What manner of man was he? He almost didn’t recognize himself, the man he had become.

She lifted her head, staring down at him, and he wished he could see more of her face. Her expressive, pale-blue eyes, specifically. He wanted to know what she was thinking.

“Your mind is busy,” she said, reading him far too well.

She already knew him. Knew him better than he knew himself, it sometimes seemed. He wanted to resent her for it, but he felt nothing but the aching sense in his chest that he was too late to stop himself from falling completely under her spell.

“I am thinking,” he admitted.

“Do you want to tell me?”

Her hesitant question filled him with self-loathing.

It was a miracle she had forgiven him for the way he had reacted to the sight of her in the nursery that night, holding Daphne’s blanket.

For confiding only pieces of himself in her whilst she remained so open and giving, so willing to love him when he was the least deserving of her care.
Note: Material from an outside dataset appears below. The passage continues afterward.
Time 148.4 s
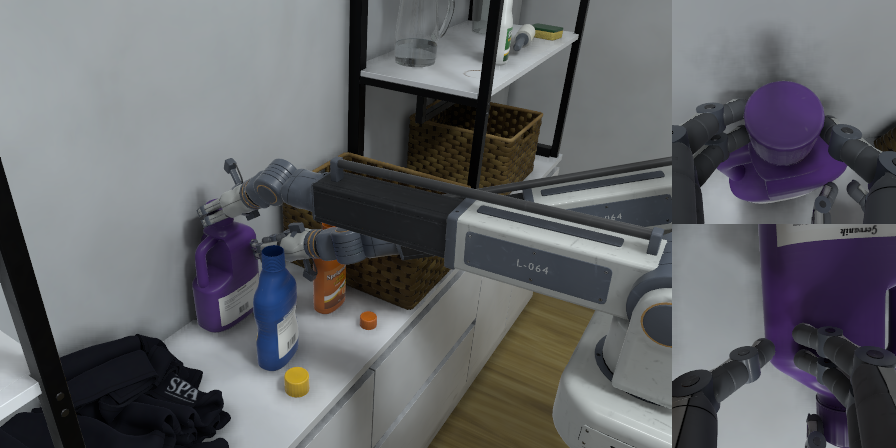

There was a place he could start, he thought.

The child. Even if he couldn’t tell her the truth about her memories and the past they had shared, he could give her something she wanted.

He had meant to tell her earlier, but he had been so overwhelmed with desire, so filled with emotions he had no wish to study, that he had simply fucked her on the desk in his study instead.
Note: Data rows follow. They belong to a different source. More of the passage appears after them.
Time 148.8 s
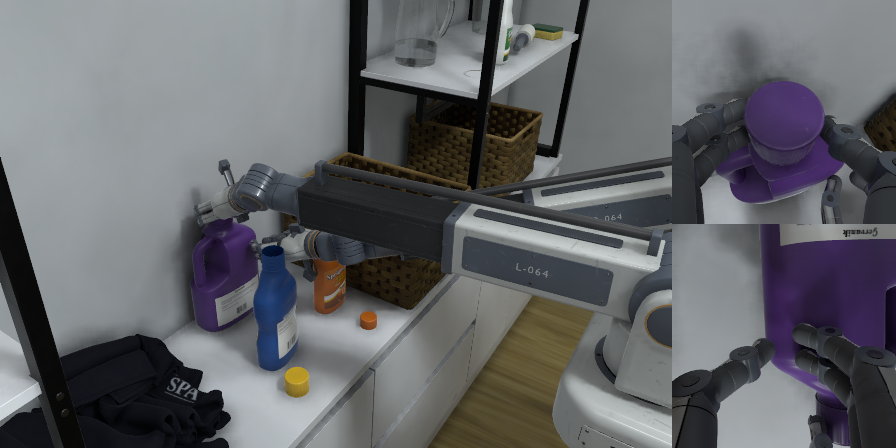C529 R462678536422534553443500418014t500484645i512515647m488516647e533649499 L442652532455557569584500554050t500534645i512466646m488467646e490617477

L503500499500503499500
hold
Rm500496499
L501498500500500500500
And later, there had been dinner and port, and they had kissed for hours in the library.

She had read him poems, and then they parted to prepare for bed, and when he’d seen her in her transparent nightgown, her nipples hard and inviting, he had lost all coherent thought.

“If you don’t want to speak of whatever it is that has been weighing on your mind, I understand,” she said tenderly.

And he hated himself anew. Because he wasn’t worthy of this wonderful woman’s empathy. Wasn’t worthy of her in any way. But he was a greedy bastard who was all too content to take her anyway and fight to keep her.

“Miss Emma,” he forced himself to say. “I did want to speak with you concerning her future.”

Verity stiffened in his arms. “Oh?”

“Having her in the household hasn’t proven the disturbance I feared it would.”

He felt the tension draining from Verity at once.

“Do you mean that?”

“I do.” He cleared his throat, still feeling out of his depths, mired in new emotions he had believed himself incapable of feeling. “If you wish for the girl to make her home with us instead of returning her to the orphanage when it is rebuilt, I am amenable.”

How stiff and lordly he sounded, he thought wryly.

Verity didn’t seem to mind.

“You are saying that Emma can stay with us?”

Before he had married Verity, the mere notion would have made him shudder. But no longer.

“Yes,” he said firmly. “If that is your wish, and if the child wishes it as well, then she may stay.”

Verity kissed him again, sudden and hard. “Thank you, my love. You won’t regret it, I promise.”